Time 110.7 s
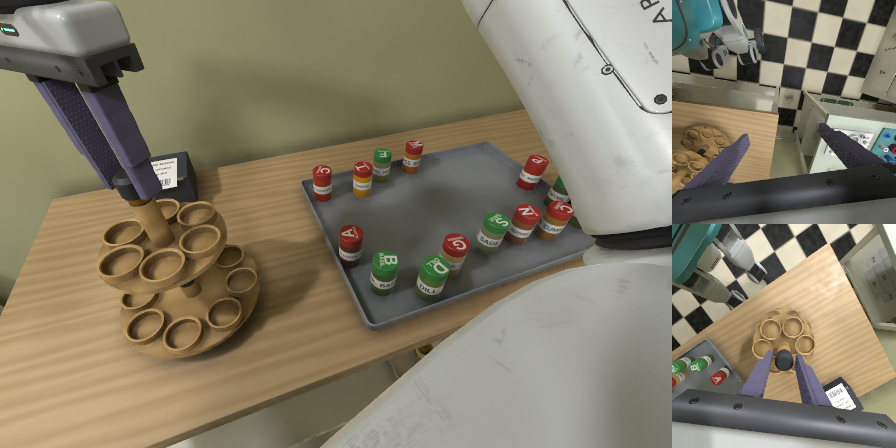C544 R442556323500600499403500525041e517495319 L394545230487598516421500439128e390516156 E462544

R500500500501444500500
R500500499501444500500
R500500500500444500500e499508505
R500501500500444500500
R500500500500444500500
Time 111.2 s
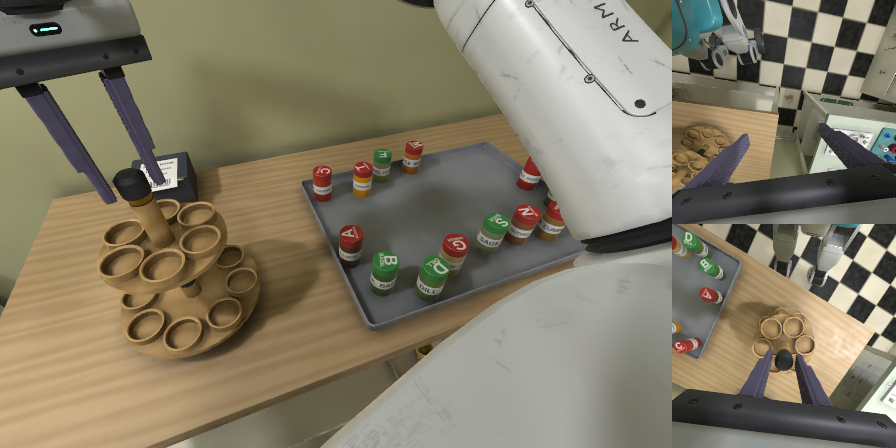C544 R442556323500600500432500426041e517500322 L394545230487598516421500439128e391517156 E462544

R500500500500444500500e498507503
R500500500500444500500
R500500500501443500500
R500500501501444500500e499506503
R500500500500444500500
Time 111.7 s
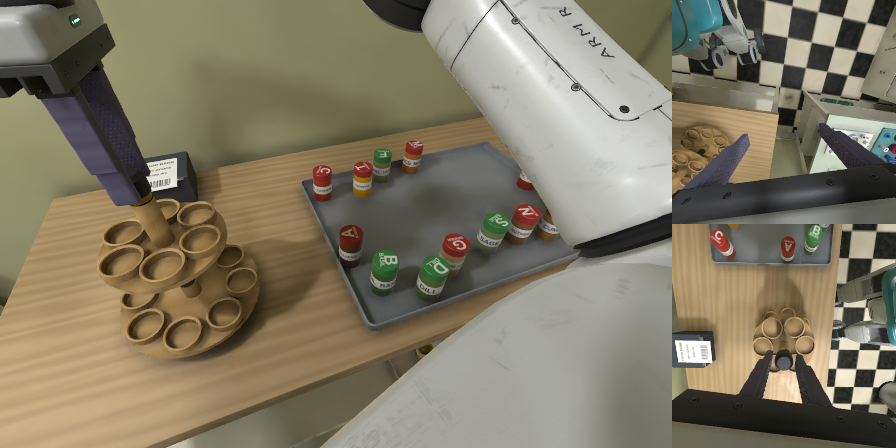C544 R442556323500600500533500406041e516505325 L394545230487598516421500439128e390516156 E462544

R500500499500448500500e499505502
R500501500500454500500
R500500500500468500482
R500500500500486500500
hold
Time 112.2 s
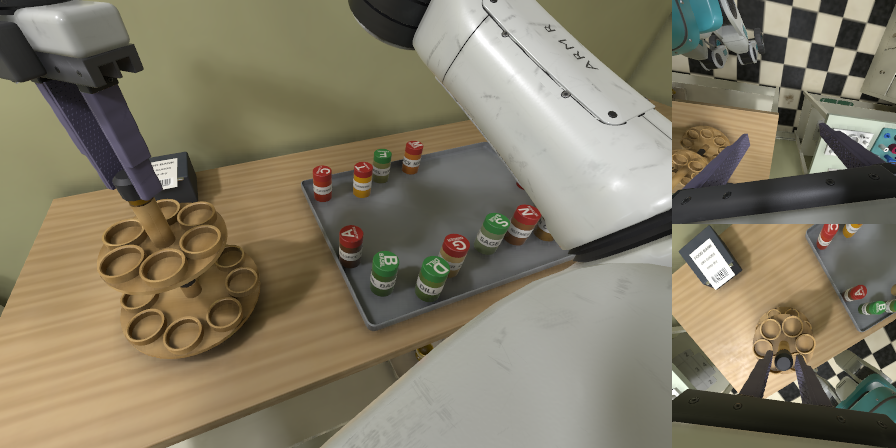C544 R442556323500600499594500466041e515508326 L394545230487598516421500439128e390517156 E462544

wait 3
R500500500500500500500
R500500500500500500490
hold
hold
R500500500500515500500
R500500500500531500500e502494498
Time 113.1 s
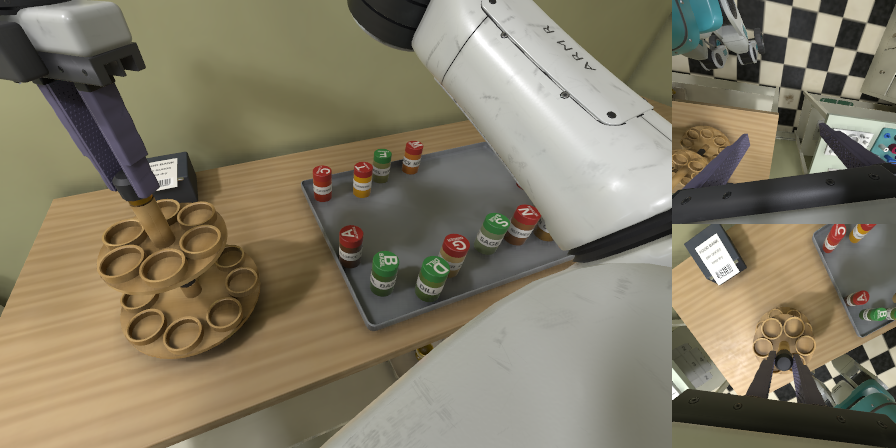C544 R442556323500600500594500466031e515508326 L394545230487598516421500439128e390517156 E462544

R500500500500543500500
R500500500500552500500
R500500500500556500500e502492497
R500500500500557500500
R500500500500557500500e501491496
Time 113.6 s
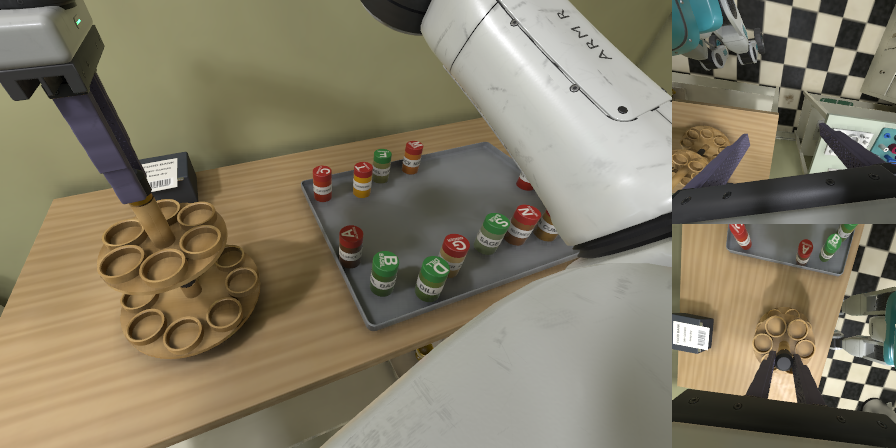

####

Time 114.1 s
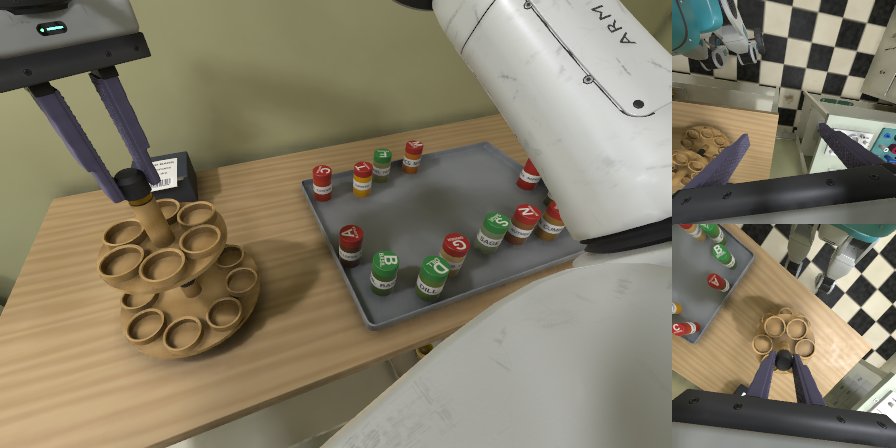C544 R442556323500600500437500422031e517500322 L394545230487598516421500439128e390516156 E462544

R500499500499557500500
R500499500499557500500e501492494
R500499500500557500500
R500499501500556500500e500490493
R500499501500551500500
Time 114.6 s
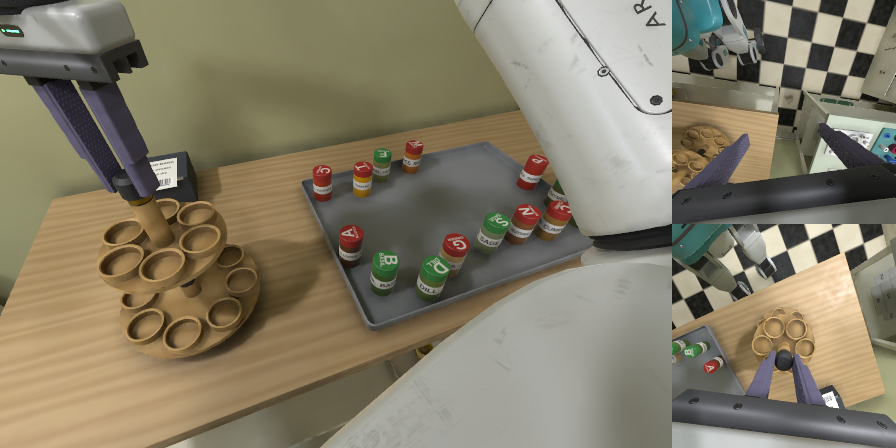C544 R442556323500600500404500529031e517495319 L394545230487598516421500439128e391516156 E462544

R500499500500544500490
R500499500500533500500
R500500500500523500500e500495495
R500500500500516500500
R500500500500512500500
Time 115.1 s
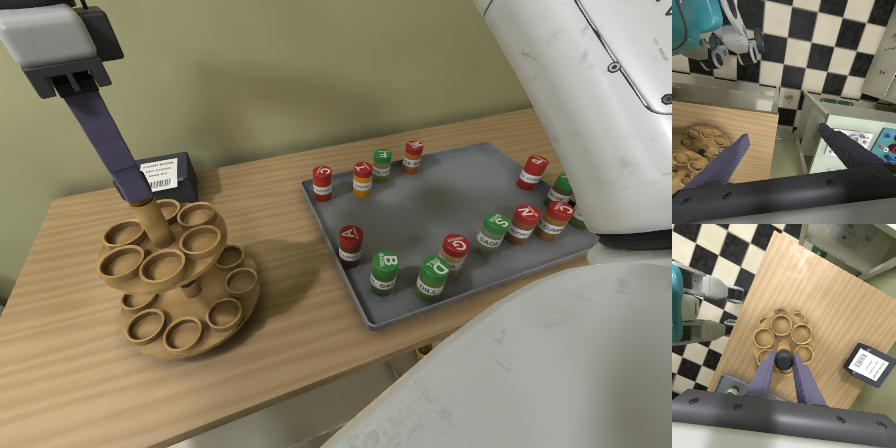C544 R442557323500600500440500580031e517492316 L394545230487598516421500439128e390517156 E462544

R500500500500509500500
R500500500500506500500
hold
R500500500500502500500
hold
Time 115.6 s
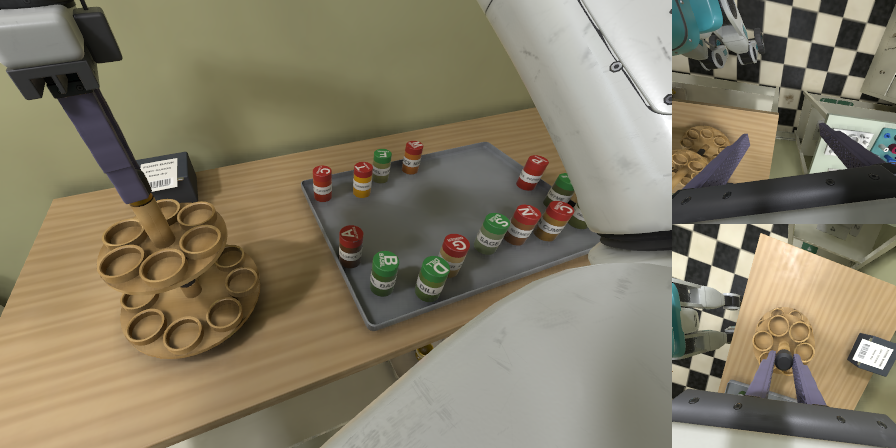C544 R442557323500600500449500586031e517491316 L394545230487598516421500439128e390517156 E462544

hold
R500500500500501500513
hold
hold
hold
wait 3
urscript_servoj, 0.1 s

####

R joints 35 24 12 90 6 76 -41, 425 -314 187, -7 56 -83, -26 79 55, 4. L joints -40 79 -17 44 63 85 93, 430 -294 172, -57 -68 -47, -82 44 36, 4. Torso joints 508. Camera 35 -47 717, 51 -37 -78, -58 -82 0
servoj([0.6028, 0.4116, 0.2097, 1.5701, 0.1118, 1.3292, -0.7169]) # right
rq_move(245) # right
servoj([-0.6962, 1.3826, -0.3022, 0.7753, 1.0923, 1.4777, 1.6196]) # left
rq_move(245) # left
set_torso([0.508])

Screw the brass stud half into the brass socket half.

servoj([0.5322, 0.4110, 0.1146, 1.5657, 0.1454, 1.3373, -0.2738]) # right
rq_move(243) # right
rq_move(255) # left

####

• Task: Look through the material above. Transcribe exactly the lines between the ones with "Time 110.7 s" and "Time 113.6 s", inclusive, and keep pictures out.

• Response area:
Time 110.7 s
C544 R442556323500600499403500525041e517495319 L394545230487598516421500439128e390516156 E462544

R500500500501444500500
R500500499501444500500
R500500500500444500500e499508505
R500501500500444500500
R500500500500444500500
Time 111.2 s
C544 R442556323500600500432500426041e517500322 L394545230487598516421500439128e391517156 E462544

R500500500500444500500e498507503
R500500500500444500500
R500500500501443500500
R500500501501444500500e499506503
R500500500500444500500
Time 111.7 s
C544 R442556323500600500533500406041e516505325 L394545230487598516421500439128e390516156 E462544

R500500499500448500500e499505502
R500501500500454500500
R500500500500468500482
R500500500500486500500
hold
Time 112.2 s
C544 R442556323500600499594500466041e515508326 L394545230487598516421500439128e390517156 E462544

wait 3
R500500500500500500500
R500500500500500500490
hold
hold
R500500500500515500500
R500500500500531500500e502494498
Time 113.1 s
C544 R442556323500600500594500466031e515508326 L394545230487598516421500439128e390517156 E462544

R500500500500543500500
R500500500500552500500
R500500500500556500500e502492497
R500500500500557500500
R500500500500557500500e501491496
Time 113.6 s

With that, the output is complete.